Further, the system may be directly connected to one or more data
sources which may include, but not be limited to a public and/or
private database or any external system connected through an
Application Program Interface (API). Further, if the system is
directly connected to an instrument that generates data (i.e. mass
spectrometer, microarray scanner, etc.) or other data processing
system, the data may be provided to the system automatically,
programmatically, or manually. In some instances, data may be
obtained through "cores", which represent third party entities
within commercial or academic organizations that generate/process
biological datasets.
[0011] In a preferred embodiment, the system described herein
identifies two or more users and/or organizations, based on one or
more correlations between their biological datasets. Described
herein, correlations may refer to one or more overlapping
biological molecules in two or more biological datasets identified
through the use of one or more computational techniques. Such
techniques may include, but not limited to, simplistic approaches
with little to no statistical rigor, or a highly sophisticated
schema dependent upon higher order data analytics and machine
learning, described in detail below. The correlation technique used
by the system may be dependent on the type of data, the type of
analysis being performed, the data provider, or a specific
configuration set by a user or organization. The process of
identifying two or more users or organizations based on
correlations between their respective biological datasets is
referred to herein as "data-dependent socialization".

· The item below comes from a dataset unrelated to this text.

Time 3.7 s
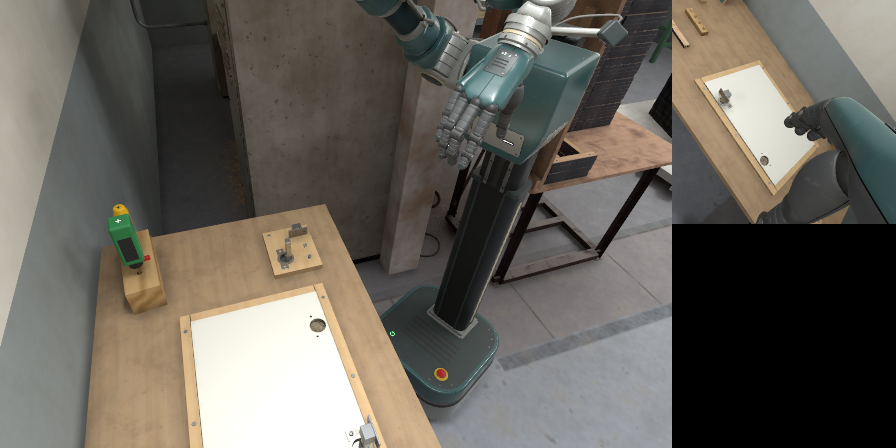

[0012] To enable data-dependent socialization, the system may use
associated id metadata, experiment metadata or other information.
Further, the system may be configured to recommend and facilitate
communication between two or more users, two or more organizations,
one or more users to one or more organizations, or any other
combination thereof. The recommendation of one or more users or
organizations, based on data-dependent socialization, is referred
to herein as a "collaboration recommendation." Collaboration
recommendations may be strictly based on correlations between two
or more biological datasets or further based on one or more
criteria set by a user, organization, or system.
[0013] By utilizing the data-dependent socialization system and
methods described herein, users and organizations can collaborate
across similar or multiple disciplines. For private companies (i.e.
pharmaceutical, biotechnology) this may enable identification of
consultants and/or laboratories in academia that can facilitate and
optimize R&D efforts, thereby cutting costs and accelerating
product development. For academics, the system may serve as a
conduit to identify key partnerships with other investigators in
the private and public domains that may optimize their research and
funding efforts. The system described herein may provide the user
or organizations a report containing what data overlaps and why it
overlaps. This report may facilitate a mutually "common ground"
understanding independent of their specific expertise. Further, the
system may suggest one or more areas of additional research (i.e.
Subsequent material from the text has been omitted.